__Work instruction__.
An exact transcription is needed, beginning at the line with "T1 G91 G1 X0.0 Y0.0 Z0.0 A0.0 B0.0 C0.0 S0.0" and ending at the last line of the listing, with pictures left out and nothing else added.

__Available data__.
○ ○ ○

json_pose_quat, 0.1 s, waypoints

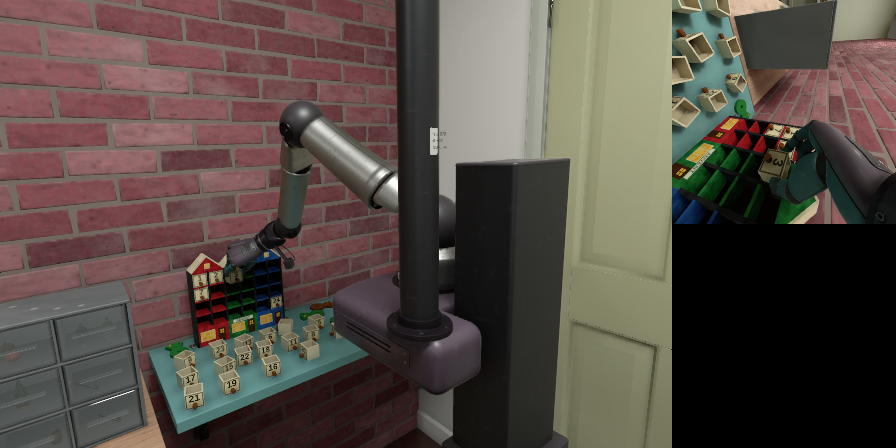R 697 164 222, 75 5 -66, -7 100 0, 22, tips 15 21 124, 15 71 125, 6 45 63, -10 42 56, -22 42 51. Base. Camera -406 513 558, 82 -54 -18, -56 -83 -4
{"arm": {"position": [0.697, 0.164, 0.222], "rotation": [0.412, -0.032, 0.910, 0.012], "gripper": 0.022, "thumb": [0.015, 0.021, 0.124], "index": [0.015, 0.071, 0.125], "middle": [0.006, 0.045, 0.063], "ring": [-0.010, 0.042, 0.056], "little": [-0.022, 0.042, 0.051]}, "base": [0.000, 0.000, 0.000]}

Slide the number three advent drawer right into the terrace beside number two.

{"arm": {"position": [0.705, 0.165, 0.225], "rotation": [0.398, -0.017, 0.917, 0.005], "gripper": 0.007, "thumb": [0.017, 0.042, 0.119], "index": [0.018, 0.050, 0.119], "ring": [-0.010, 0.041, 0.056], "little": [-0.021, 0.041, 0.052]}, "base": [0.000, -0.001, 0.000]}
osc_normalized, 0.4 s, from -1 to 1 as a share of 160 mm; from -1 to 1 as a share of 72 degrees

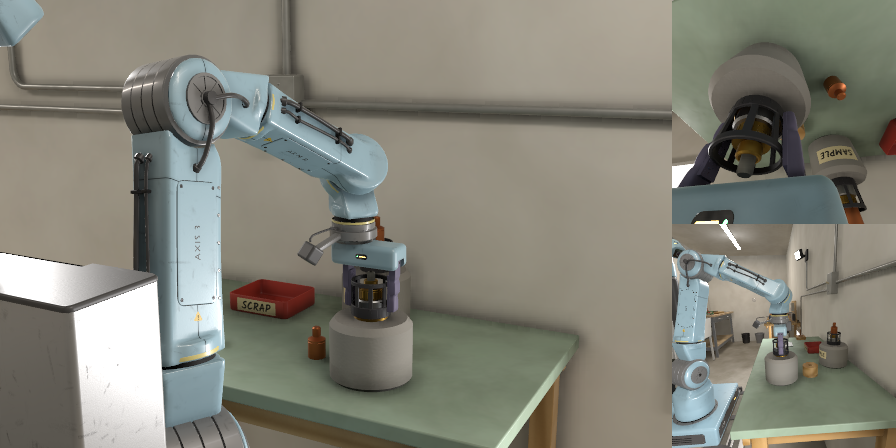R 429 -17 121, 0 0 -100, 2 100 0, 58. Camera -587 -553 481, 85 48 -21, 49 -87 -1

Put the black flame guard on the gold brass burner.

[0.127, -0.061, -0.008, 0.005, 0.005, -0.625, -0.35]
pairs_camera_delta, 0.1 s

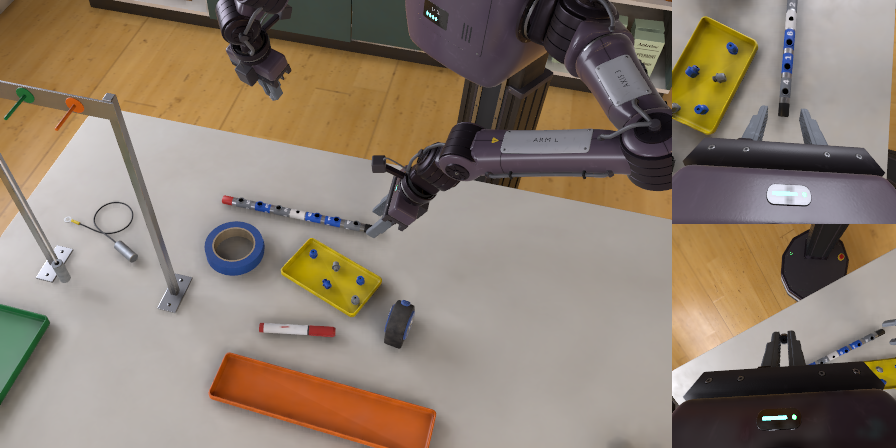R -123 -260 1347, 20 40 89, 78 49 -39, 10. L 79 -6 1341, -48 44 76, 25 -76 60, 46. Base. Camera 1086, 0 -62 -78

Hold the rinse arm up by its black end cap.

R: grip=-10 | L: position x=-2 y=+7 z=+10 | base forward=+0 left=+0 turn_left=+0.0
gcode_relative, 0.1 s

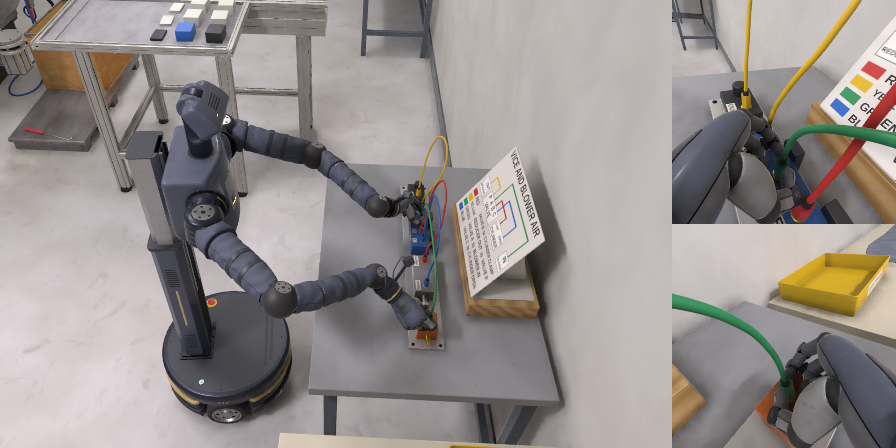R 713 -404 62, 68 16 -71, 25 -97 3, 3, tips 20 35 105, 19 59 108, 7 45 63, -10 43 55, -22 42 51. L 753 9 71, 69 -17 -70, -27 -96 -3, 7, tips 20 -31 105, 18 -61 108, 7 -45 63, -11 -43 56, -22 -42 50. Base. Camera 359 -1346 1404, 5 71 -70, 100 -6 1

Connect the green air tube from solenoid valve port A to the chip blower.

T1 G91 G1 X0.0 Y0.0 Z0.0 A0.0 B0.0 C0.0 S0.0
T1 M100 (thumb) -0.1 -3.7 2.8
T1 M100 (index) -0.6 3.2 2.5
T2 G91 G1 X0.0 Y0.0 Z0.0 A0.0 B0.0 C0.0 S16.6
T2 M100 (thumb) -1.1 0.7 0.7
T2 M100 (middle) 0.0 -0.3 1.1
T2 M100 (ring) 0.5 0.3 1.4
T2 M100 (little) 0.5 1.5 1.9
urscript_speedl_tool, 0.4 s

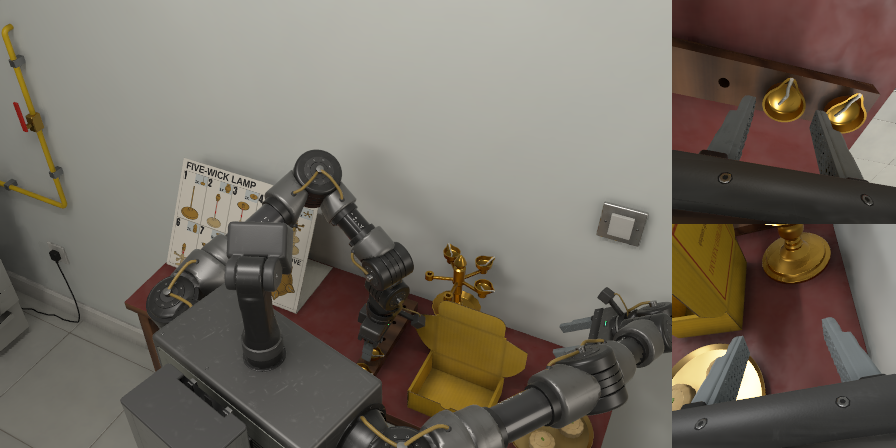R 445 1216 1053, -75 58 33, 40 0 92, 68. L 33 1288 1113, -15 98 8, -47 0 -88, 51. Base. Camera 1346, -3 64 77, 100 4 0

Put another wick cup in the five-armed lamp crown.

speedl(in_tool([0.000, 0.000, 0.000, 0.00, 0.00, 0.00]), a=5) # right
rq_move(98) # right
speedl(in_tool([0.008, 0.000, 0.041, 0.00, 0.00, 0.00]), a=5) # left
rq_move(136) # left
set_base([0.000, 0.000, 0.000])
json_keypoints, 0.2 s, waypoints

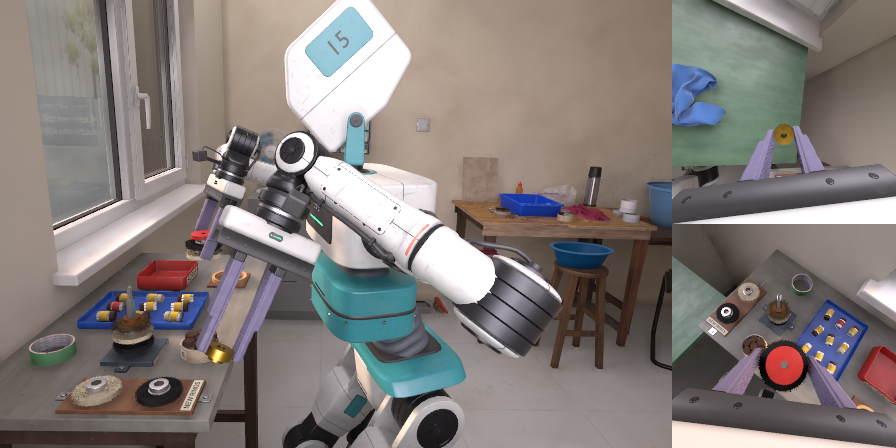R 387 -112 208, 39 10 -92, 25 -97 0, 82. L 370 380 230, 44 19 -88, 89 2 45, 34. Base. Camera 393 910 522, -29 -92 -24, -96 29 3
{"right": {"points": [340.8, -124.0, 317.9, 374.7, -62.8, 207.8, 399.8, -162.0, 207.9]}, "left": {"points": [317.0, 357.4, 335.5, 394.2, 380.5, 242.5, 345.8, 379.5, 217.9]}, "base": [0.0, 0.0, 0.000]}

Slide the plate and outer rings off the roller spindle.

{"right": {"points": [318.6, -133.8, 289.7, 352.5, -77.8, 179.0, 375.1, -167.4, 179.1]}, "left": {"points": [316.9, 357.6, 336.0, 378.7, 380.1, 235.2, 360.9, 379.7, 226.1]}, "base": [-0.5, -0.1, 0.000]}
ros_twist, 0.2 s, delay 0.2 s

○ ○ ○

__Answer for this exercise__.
T1 G91 G1 X0.0 Y0.0 Z0.0 A0.0 B0.0 C0.0 S0.0
T1 M100 (thumb) -0.1 -3.7 2.8
T1 M100 (index) -0.6 3.2 2.5
T2 G91 G1 X0.0 Y0.0 Z0.0 A0.0 B0.0 C0.0 S16.6
T2 M100 (thumb) -1.1 0.7 0.7
T2 M100 (middle) 0.0 -0.3 1.1
T2 M100 (ring) 0.5 0.3 1.4
T2 M100 (little) 0.5 1.5 1.9
urscript_speedl_tool, 0.4 s

R 445 1216 1053, -75 58 33, 40 0 92, 68. L 33 1288 1113, -15 98 8, -47 0 -88, 51. Base. Camera 1346, -3 64 77, 100 4 0

Put another wick cup in the five-armed lamp crown.

speedl(in_tool([0.000, 0.000, 0.000, 0.00, 0.00, 0.00]), a=5) # right
rq_move(98) # right
speedl(in_tool([0.008, 0.000, 0.041, 0.00, 0.00, 0.00]), a=5) # left
rq_move(136) # left
set_base([0.000, 0.000, 0.000])
json_keypoints, 0.2 s, waypoints

R 387 -112 208, 39 10 -92, 25 -97 0, 82. L 370 380 230, 44 19 -88, 89 2 45, 34. Base. Camera 393 910 522, -29 -92 -24, -96 29 3
{"right": {"points": [340.8, -124.0, 317.9, 374.7, -62.8, 207.8, 399.8, -162.0, 207.9]}, "left": {"points": [317.0, 357.4, 335.5, 394.2, 380.5, 242.5, 345.8, 379.5, 217.9]}, "base": [0.0, 0.0, 0.000]}

Slide the plate and outer rings off the roller spindle.

{"right": {"points": [318.6, -133.8, 289.7, 352.5, -77.8, 179.0, 375.1, -167.4, 179.1]}, "left": {"points": [316.9, 357.6, 336.0, 378.7, 380.1, 235.2, 360.9, 379.7, 226.1]}, "base": [-0.5, -0.1, 0.000]}
ros_twist, 0.2 s, delay 0.2 s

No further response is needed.